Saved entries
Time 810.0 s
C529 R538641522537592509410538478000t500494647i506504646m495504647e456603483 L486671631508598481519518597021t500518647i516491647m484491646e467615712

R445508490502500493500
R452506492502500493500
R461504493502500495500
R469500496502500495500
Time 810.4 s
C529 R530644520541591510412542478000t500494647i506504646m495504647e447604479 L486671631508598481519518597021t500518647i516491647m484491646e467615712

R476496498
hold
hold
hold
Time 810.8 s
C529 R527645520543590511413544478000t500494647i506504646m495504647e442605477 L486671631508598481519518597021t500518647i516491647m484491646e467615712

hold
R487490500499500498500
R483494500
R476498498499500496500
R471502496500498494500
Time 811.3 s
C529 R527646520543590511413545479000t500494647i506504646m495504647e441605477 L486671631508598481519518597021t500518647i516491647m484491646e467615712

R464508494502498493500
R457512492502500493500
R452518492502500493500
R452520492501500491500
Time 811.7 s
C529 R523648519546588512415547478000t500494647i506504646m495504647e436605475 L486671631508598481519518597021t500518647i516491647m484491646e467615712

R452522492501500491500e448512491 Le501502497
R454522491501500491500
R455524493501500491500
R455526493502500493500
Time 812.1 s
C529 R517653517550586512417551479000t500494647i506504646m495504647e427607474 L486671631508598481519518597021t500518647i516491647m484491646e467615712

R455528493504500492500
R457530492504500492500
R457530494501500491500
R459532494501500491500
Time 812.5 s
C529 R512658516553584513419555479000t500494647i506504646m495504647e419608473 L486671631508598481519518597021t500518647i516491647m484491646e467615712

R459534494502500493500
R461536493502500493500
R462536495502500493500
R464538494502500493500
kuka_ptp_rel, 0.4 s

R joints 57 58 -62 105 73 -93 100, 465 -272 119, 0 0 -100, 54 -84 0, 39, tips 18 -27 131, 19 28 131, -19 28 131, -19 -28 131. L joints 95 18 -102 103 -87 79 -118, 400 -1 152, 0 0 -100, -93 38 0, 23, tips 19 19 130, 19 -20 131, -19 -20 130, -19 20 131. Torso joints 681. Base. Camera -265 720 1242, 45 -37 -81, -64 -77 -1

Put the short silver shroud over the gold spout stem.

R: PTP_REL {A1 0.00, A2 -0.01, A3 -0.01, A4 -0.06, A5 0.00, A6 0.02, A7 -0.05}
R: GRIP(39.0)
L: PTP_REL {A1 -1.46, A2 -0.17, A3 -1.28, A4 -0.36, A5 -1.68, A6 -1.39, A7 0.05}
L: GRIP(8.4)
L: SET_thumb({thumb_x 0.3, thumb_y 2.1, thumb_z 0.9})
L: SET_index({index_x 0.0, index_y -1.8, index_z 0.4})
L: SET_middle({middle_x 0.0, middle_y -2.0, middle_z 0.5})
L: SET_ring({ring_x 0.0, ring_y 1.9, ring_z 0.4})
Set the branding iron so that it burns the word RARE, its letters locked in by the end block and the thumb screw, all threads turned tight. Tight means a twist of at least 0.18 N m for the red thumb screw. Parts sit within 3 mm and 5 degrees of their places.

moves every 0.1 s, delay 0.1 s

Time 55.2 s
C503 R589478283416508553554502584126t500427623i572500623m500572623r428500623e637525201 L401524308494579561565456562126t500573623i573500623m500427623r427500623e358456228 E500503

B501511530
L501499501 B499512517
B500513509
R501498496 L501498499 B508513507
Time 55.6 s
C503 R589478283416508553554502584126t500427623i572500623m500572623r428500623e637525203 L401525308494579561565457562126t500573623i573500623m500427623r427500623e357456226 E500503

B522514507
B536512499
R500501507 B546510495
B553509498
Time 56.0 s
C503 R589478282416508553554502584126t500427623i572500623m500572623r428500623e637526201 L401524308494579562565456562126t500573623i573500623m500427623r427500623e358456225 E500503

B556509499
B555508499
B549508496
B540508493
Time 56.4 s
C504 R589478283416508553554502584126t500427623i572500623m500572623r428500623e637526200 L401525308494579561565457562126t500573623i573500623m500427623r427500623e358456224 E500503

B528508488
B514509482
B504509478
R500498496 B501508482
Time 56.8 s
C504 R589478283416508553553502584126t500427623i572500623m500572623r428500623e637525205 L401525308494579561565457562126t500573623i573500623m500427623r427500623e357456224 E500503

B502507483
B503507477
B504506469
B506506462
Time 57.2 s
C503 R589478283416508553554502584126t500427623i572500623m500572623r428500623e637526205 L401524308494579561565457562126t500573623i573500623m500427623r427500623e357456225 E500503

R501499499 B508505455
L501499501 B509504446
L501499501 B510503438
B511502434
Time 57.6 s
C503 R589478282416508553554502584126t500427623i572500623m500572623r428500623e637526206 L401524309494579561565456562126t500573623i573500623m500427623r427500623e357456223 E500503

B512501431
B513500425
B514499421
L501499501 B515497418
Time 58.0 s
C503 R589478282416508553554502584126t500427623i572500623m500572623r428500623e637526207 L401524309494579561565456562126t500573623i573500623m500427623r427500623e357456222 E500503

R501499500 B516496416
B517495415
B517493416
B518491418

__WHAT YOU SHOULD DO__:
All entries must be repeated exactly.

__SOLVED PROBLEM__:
Time 810.0 s
C529 R538641522537592509410538478000t500494647i506504646m495504647e456603483 L486671631508598481519518597021t500518647i516491647m484491646e467615712

R445508490502500493500
R452506492502500493500
R461504493502500495500
R469500496502500495500
Time 810.4 s
C529 R530644520541591510412542478000t500494647i506504646m495504647e447604479 L486671631508598481519518597021t500518647i516491647m484491646e467615712

R476496498
hold
hold
hold
Time 810.8 s
C529 R527645520543590511413544478000t500494647i506504646m495504647e442605477 L486671631508598481519518597021t500518647i516491647m484491646e467615712

hold
R487490500499500498500
R483494500
R476498498499500496500
R471502496500498494500
Time 811.3 s
C529 R527646520543590511413545479000t500494647i506504646m495504647e441605477 L486671631508598481519518597021t500518647i516491647m484491646e467615712

R464508494502498493500
R457512492502500493500
R452518492502500493500
R452520492501500491500
Time 811.7 s
C529 R523648519546588512415547478000t500494647i506504646m495504647e436605475 L486671631508598481519518597021t500518647i516491647m484491646e467615712

R452522492501500491500e448512491 Le501502497
R454522491501500491500
R455524493501500491500
R455526493502500493500
Time 812.1 s
C529 R517653517550586512417551479000t500494647i506504646m495504647e427607474 L486671631508598481519518597021t500518647i516491647m484491646e467615712

R455528493504500492500
R457530492504500492500
R457530494501500491500
R459532494501500491500
Time 812.5 s
C529 R512658516553584513419555479000t500494647i506504646m495504647e419608473 L486671631508598481519518597021t500518647i516491647m484491646e467615712

R459534494502500493500
R461536493502500493500
R462536495502500493500
R464538494502500493500
kuka_ptp_rel, 0.4 s

R joints 57 58 -62 105 73 -93 100, 465 -272 119, 0 0 -100, 54 -84 0, 39, tips 18 -27 131, 19 28 131, -19 28 131, -19 -28 131. L joints 95 18 -102 103 -87 79 -118, 400 -1 152, 0 0 -100, -93 38 0, 23, tips 19 19 130, 19 -20 131, -19 -20 130, -19 20 131. Torso joints 681. Base. Camera -265 720 1242, 45 -37 -81, -64 -77 -1

Put the short silver shroud over the gold spout stem.

R: PTP_REL {A1 0.00, A2 -0.01, A3 -0.01, A4 -0.06, A5 0.00, A6 0.02, A7 -0.05}
R: GRIP(39.0)
L: PTP_REL {A1 -1.46, A2 -0.17, A3 -1.28, A4 -0.36, A5 -1.68, A6 -1.39, A7 0.05}
L: GRIP(8.4)
L: SET_thumb({thumb_x 0.3, thumb_y 2.1, thumb_z 0.9})
L: SET_index({index_x 0.0, index_y -1.8, index_z 0.4})
L: SET_middle({middle_x 0.0, middle_y -2.0, middle_z 0.5})
L: SET_ring({ring_x 0.0, ring_y 1.9, ring_z 0.4})
Set the branding iron so that it burns the word RARE, its letters locked in by the end block and the thumb screw, all threads turned tight. Tight means a twist of at least 0.18 N m for the red thumb screw. Parts sit within 3 mm and 5 degrees of their places.

moves every 0.1 s, delay 0.1 s

Time 55.2 s
C503 R589478283416508553554502584126t500427623i572500623m500572623r428500623e637525201 L401524308494579561565456562126t500573623i573500623m500427623r427500623e358456228 E500503

B501511530
L501499501 B499512517
B500513509
R501498496 L501498499 B508513507
Time 55.6 s
C503 R589478283416508553554502584126t500427623i572500623m500572623r428500623e637525203 L401525308494579561565457562126t500573623i573500623m500427623r427500623e357456226 E500503

B522514507
B536512499
R500501507 B546510495
B553509498
Time 56.0 s
C503 R589478282416508553554502584126t500427623i572500623m500572623r428500623e637526201 L401524308494579562565456562126t500573623i573500623m500427623r427500623e358456225 E500503

B556509499
B555508499
B549508496
B540508493
Time 56.4 s
C504 R589478283416508553554502584126t500427623i572500623m500572623r428500623e637526200 L401525308494579561565457562126t500573623i573500623m500427623r427500623e358456224 E500503

B528508488
B514509482
B504509478
R500498496 B501508482
Time 56.8 s
C504 R589478283416508553553502584126t500427623i572500623m500572623r428500623e637525205 L401525308494579561565457562126t500573623i573500623m500427623r427500623e357456224 E500503

B502507483
B503507477
B504506469
B506506462
Time 57.2 s
C503 R589478283416508553554502584126t500427623i572500623m500572623r428500623e637526205 L401524308494579561565457562126t500573623i573500623m500427623r427500623e357456225 E500503

R501499499 B508505455
L501499501 B509504446
L501499501 B510503438
B511502434
Time 57.6 s
C503 R589478282416508553554502584126t500427623i572500623m500572623r428500623e637526206 L401524309494579561565456562126t500573623i573500623m500427623r427500623e357456223 E500503

B512501431
B513500425
B514499421
L501499501 B515497418
Time 58.0 s
C503 R589478282416508553554502584126t500427623i572500623m500572623r428500623e637526207 L401524309494579561565456562126t500573623i573500623m500427623r427500623e357456222 E500503

R501499500 B516496416
B517495415
B517493416
B518491418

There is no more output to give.